Quite a few mistakes here… one rating is -1 and one is 6! When the matrix is rebuilt, the values must always be recalibrated into the right range.

With $k = 1$:

\[ \begin{bmatrix} 1 & 3 & 2 & 2 \\ 1 & 2 & 1 & 1 \\ 1 & 4 & 2 & 2 \\ 0 & 0 & 0 & 0 \\ 2 & 5 & 3 & 3 \\ 1 & 2 & 1 & 1 \end{bmatrix} \]

RMSE ≈ 9.456

This one is way off! We can’t use such an approximation. One must then find a compromise between data size and precision by tweaking the value of $k$.
For reference, the first team to reach a RMSE under 0.8572 in their predictions on the Netflix dataset will win the prize.

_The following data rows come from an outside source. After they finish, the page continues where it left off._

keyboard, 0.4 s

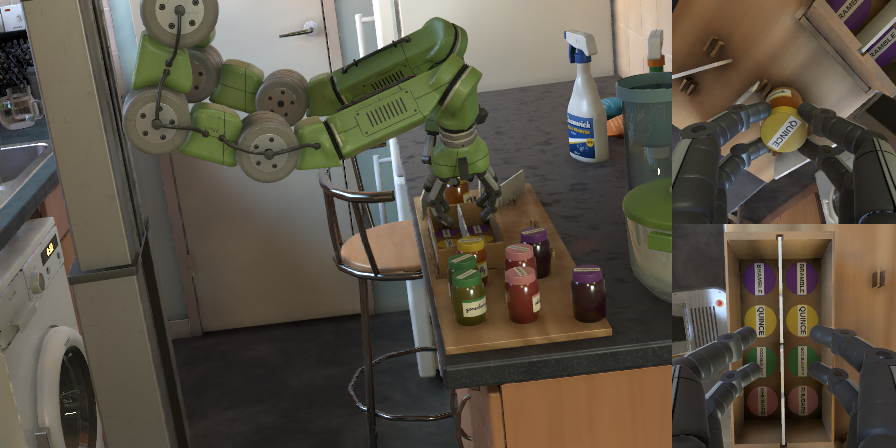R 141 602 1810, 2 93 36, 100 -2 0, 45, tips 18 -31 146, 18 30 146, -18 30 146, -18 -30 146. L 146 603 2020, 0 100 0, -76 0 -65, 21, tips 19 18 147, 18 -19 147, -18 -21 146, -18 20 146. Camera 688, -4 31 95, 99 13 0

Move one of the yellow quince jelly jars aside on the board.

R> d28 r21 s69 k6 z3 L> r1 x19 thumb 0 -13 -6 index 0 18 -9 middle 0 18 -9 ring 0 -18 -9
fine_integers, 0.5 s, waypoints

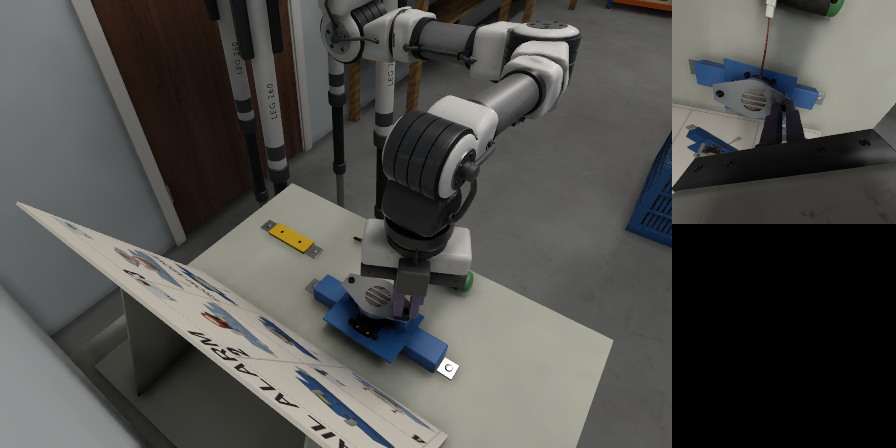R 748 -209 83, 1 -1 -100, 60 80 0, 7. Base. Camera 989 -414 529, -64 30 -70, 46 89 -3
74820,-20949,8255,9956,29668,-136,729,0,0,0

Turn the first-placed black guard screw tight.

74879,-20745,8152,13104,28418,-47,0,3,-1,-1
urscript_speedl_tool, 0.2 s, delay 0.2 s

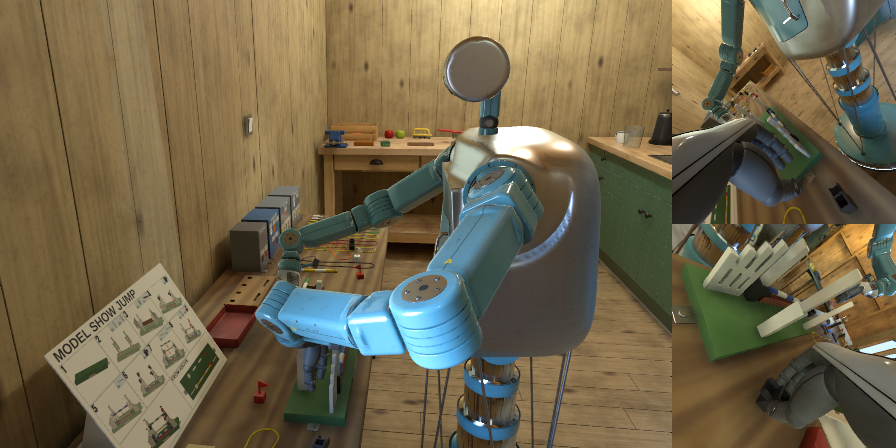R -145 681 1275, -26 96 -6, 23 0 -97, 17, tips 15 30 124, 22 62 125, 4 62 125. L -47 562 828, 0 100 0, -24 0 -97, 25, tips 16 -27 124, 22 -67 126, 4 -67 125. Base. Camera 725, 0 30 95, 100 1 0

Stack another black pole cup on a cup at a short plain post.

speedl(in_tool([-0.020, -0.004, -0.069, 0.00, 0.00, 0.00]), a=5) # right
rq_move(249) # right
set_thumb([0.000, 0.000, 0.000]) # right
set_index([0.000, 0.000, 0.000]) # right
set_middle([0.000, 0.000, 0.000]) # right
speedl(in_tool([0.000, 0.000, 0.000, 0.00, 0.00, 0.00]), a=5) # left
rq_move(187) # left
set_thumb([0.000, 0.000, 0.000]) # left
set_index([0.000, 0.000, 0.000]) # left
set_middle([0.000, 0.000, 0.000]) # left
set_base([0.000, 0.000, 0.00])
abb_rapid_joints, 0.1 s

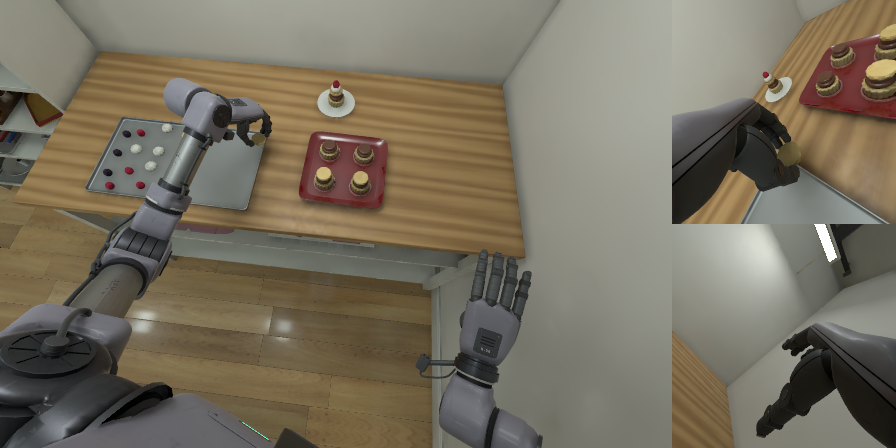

SVD for fun: image compression

Let’s try on real data. If we load an image as a matrix of colours, how well can we compress it using the SVD? Pretty well, even if it’s not JPEG. Take a look at “Lenna”, using different values for $k$:

$k = 1$, image generated from (1×384 + 1 + 384×1) = 769 bytes.
lenna-1.png

$k = 10$; 7,690 bytes.
lenna-10.png

$k = 20$; 15,380 bytes.
lenna-20.png

$k = 50$; 38,450 bytes.
lenna-50.png

$k = 100$; 76,900 bytes.
lenna-100.png

$k = 200$; 153,800 bytes.
lenna-200.png

Here is lenna.png, the file used as an input to the program; Please excuse the very primitive PPM writer, this is not really the point of this article.
The code for image compression is in Haskell, using the hmatrix and pngload libraries:

module Main where

import Numeric.LinearAlgebra
import Codec.Image.PNG (loadPNGFile, dimensions, imageData)
import Data.Array.MArray (getElems)
import Data.Word (Word8)
import Data.Char (chr)

main = do
    png <- loadPNGFile "lenna.png"
    case png of
        Left fail -> error fail
        Right img -> do
        m <- fmap (compress 10) $ mkMatrix img
        savePPM "out.ppm" m

mkMatrix img = do  -- creates a matrix from a PNGImage
    let (w,h) = dimensions img
    table <- getElems $ imageData img :: IO [Word8] -- read colours
    return $ (fromEnum h><fromEnum (3*w)) $ map fromIntegral table

compress k m = u_k <> sigma_k <> v_k where
    (u,sigma,v) = full svd m                      -- get SVD, keep:
    sigma_k = (takeColumns k . takeRows k) sigma  -- k values of Σ
    u_k = takeColumns k u                         -- k columns of U
    v_k = takeRows k $ trans v                    -- k rows of v

savePPM filename m = writeFile filename $ header ++ contents where
    header = concat ["P6\n", show $ cols m `div` 3,
        " ", show $ rows m, "\n255\n"]
    contents = (concatMap . map) toChar $ toLists m          -- format
    toChar = chr . fromIntegral . round . max 0 . min 255.0  -- convert

Other techniques

There are many ways to recommend items; a lot of them are described (with Python code!) in the fantastic book Programming Collective Intelligence by Toby Segaran.